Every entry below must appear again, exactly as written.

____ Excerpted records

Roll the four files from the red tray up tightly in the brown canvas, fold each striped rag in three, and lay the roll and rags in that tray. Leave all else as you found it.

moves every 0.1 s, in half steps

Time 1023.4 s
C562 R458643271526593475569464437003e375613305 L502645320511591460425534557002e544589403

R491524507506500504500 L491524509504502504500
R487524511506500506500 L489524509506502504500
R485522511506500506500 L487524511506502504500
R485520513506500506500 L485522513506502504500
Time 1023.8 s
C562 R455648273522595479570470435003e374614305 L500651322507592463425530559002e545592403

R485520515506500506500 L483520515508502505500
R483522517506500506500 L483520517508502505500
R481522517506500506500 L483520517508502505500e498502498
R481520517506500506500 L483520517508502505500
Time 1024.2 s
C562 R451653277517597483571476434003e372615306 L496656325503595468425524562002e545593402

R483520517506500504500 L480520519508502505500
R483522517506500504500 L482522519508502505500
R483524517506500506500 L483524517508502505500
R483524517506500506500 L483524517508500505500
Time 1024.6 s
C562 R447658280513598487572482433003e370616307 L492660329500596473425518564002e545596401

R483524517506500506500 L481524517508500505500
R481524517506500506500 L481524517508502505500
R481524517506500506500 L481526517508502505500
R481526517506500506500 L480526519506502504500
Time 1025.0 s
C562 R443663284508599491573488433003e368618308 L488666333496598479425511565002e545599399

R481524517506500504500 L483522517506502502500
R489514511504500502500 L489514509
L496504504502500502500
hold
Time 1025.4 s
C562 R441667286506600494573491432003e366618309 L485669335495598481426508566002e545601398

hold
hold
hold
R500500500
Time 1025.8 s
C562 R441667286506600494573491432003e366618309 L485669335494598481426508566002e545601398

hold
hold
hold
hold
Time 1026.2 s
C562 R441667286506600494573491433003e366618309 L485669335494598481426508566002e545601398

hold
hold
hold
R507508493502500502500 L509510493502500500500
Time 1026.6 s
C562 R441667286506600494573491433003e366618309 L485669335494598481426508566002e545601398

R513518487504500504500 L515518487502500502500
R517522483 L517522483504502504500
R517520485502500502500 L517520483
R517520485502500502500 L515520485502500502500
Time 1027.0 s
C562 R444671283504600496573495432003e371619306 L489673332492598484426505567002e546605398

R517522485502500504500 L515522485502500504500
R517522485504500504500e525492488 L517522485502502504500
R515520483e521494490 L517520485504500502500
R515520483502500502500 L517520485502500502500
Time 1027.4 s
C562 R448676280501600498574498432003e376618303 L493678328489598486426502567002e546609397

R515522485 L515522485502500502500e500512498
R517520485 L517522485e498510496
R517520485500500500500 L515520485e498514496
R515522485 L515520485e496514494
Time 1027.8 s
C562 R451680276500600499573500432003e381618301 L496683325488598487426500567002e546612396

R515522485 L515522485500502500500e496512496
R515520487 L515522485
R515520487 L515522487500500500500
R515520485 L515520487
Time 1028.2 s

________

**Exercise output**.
Roll the four files from the red tray up tightly in the brown canvas, fold each striped rag in three, and lay the roll and rags in that tray. Leave all else as you found it.

moves every 0.1 s, in half steps

Time 1023.4 s
C562 R458643271526593475569464437003e375613305 L502645320511591460425534557002e544589403

R491524507506500504500 L491524509504502504500
R487524511506500506500 L489524509506502504500
R485522511506500506500 L487524511506502504500
R485520513506500506500 L485522513506502504500
Time 1023.8 s
C562 R455648273522595479570470435003e374614305 L500651322507592463425530559002e545592403

R485520515506500506500 L483520515508502505500
R483522517506500506500 L483520517508502505500
R481522517506500506500 L483520517508502505500e498502498
R481520517506500506500 L483520517508502505500
Time 1024.2 s
C562 R451653277517597483571476434003e372615306 L496656325503595468425524562002e545593402

R483520517506500504500 L480520519508502505500
R483522517506500504500 L482522519508502505500
R483524517506500506500 L483524517508502505500
R483524517506500506500 L483524517508500505500
Time 1024.6 s
C562 R447658280513598487572482433003e370616307 L492660329500596473425518564002e545596401

R483524517506500506500 L481524517508500505500
R481524517506500506500 L481524517508502505500
R481524517506500506500 L481526517508502505500
R481526517506500506500 L480526519506502504500
Time 1025.0 s
C562 R443663284508599491573488433003e368618308 L488666333496598479425511565002e545599399

R481524517506500504500 L483522517506502502500
R489514511504500502500 L489514509
L496504504502500502500
hold
Time 1025.4 s
C562 R441667286506600494573491432003e366618309 L485669335495598481426508566002e545601398

hold
hold
hold
R500500500
Time 1025.8 s
C562 R441667286506600494573491432003e366618309 L485669335494598481426508566002e545601398

hold
hold
hold
hold
Time 1026.2 s
C562 R441667286506600494573491433003e366618309 L485669335494598481426508566002e545601398

hold
hold
hold
R507508493502500502500 L509510493502500500500
Time 1026.6 s
C562 R441667286506600494573491433003e366618309 L485669335494598481426508566002e545601398

R513518487504500504500 L515518487502500502500
R517522483 L517522483504502504500
R517520485502500502500 L517520483
R517520485502500502500 L515520485502500502500
Time 1027.0 s
C562 R444671283504600496573495432003e371619306 L489673332492598484426505567002e546605398

R517522485502500504500 L515522485502500504500
R517522485504500504500e525492488 L517522485502502504500
R515520483e521494490 L517520485504500502500
R515520483502500502500 L517520485502500502500
Time 1027.4 s
C562 R448676280501600498574498432003e376618303 L493678328489598486426502567002e546609397

R515522485 L515522485502500502500e500512498
R517520485 L517522485e498510496
R517520485500500500500 L515520485e498514496
R515522485 L515520485e496514494
Time 1027.8 s
C562 R451680276500600499573500432003e381618301 L496683325488598487426500567002e546612396

R515522485 L515522485500502500500e496512496
R515520487 L515522485
R515520487 L515522487500500500500
R515520485 L515520487
Time 1028.2 s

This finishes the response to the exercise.